Memory management in Lecture 7 notebooks?

data-drone · December 17, 2018, 4:42pm

I am having difficulties running the lecture 7 notebooks.

With the superres notebook, do_fit('2a') uses up all my vram (2080 ti / 11GB) and then do_fit('2b') will crash.

with the superres_gan notebook, the same thing happens after learn.save('gan-1c') is that because when we start fit on the same learner again it is cloning the data again? How can we we free up the memory without delete the learner? I tried to use to_fp16() but that causes the show_results command to fail. Previous guidance here: https://forums.fast.ai/t/lesson-3-camvid-half-precision-issue-to-fp16/29805 doesn’t seem to work with the superres notebook

Thanks

jeremy · December 19, 2018, 12:31am

Try a smaller batch size. Or save the model, delete the learner, do gc.collect(), and then create and load the learner. Don’t run any of the show_batch() cells.

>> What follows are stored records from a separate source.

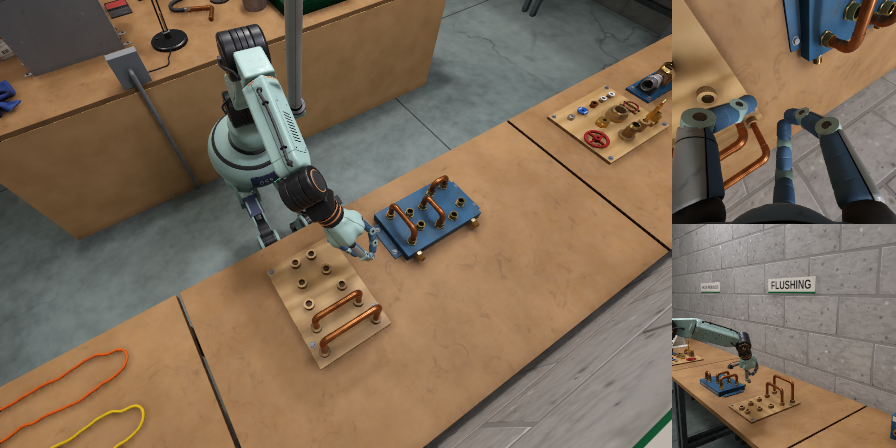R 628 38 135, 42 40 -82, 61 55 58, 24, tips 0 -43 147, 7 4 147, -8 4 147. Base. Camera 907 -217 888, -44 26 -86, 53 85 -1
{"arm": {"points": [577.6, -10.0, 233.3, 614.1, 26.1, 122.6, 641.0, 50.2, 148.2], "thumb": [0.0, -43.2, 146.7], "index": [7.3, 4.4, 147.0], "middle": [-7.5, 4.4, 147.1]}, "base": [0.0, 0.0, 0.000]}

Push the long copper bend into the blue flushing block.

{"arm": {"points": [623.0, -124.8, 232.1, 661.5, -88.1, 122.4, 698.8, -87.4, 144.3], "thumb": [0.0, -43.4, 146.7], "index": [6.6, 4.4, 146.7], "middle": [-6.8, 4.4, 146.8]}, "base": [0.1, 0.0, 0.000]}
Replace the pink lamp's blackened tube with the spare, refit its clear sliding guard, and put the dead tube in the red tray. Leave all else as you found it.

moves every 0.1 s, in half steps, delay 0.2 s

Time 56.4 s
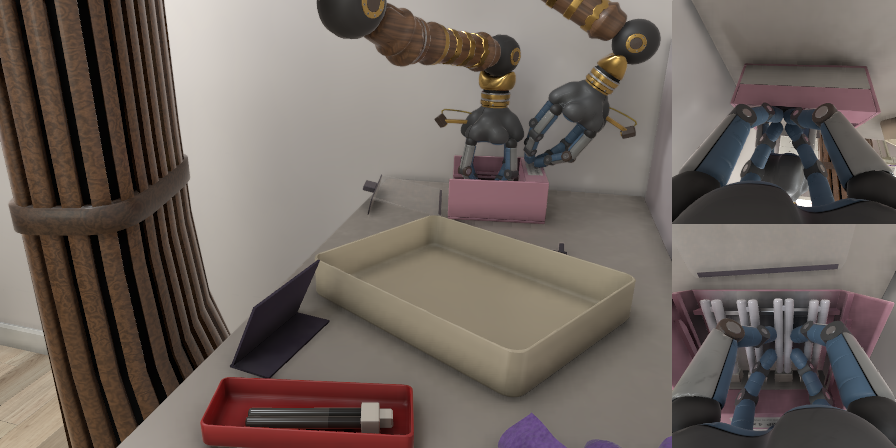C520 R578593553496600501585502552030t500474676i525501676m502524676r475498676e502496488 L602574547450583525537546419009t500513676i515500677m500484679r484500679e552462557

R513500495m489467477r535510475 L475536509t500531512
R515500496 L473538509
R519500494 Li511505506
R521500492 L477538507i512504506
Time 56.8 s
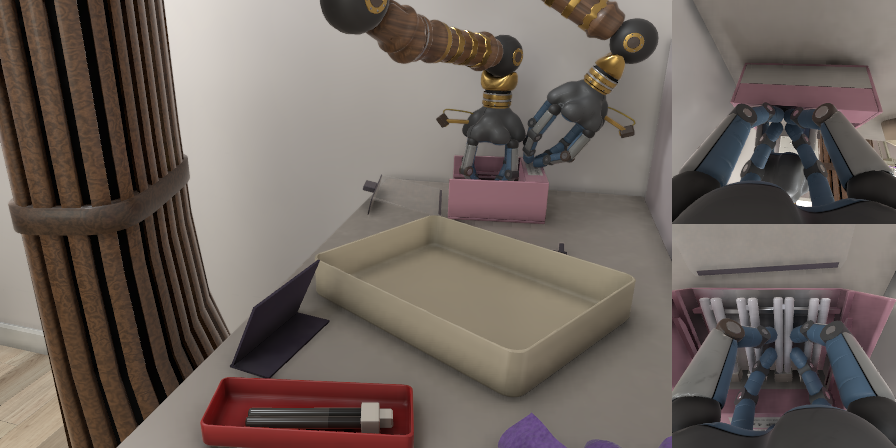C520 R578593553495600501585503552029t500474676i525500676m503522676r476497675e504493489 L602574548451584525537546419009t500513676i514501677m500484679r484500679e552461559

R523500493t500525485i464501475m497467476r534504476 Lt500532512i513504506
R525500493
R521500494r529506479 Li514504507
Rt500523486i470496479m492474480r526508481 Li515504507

bholmer · January 28, 2019, 1:12am

I also have a 2080ti and I can get through all of the lesson7-superres notebook except for the last section “Test”. I’ve been careful about what I load, but still it fails on the:


p,img_hr,b = learn.predict(img)

Wondering if anyone else is having problems with this and knows a fix. Thanks.

End of error message:


~/anaconda3/envs/fastai-course-v3/lib/python3.7/site-packages/fastai/layers.py in forward(self, x)
    136         self.dense=dense
    137 
--> 138     def forward(self, x): return torch.cat([x,x.orig], dim=1) if self.dense else (x+x.orig)
    139 
    140 def res_block(nf, dense:bool=False, norm_type:Optional[NormType]=NormType.Batch, bottle:bool=False, **kwargs):
RuntimeError: CUDA out of memory. Tried to allocate 773.50 MiB (GPU 0; 10.73 GiB total capacity; 8.95 GiB already allocated; 454.38 MiB free; 10.37 MiB cached)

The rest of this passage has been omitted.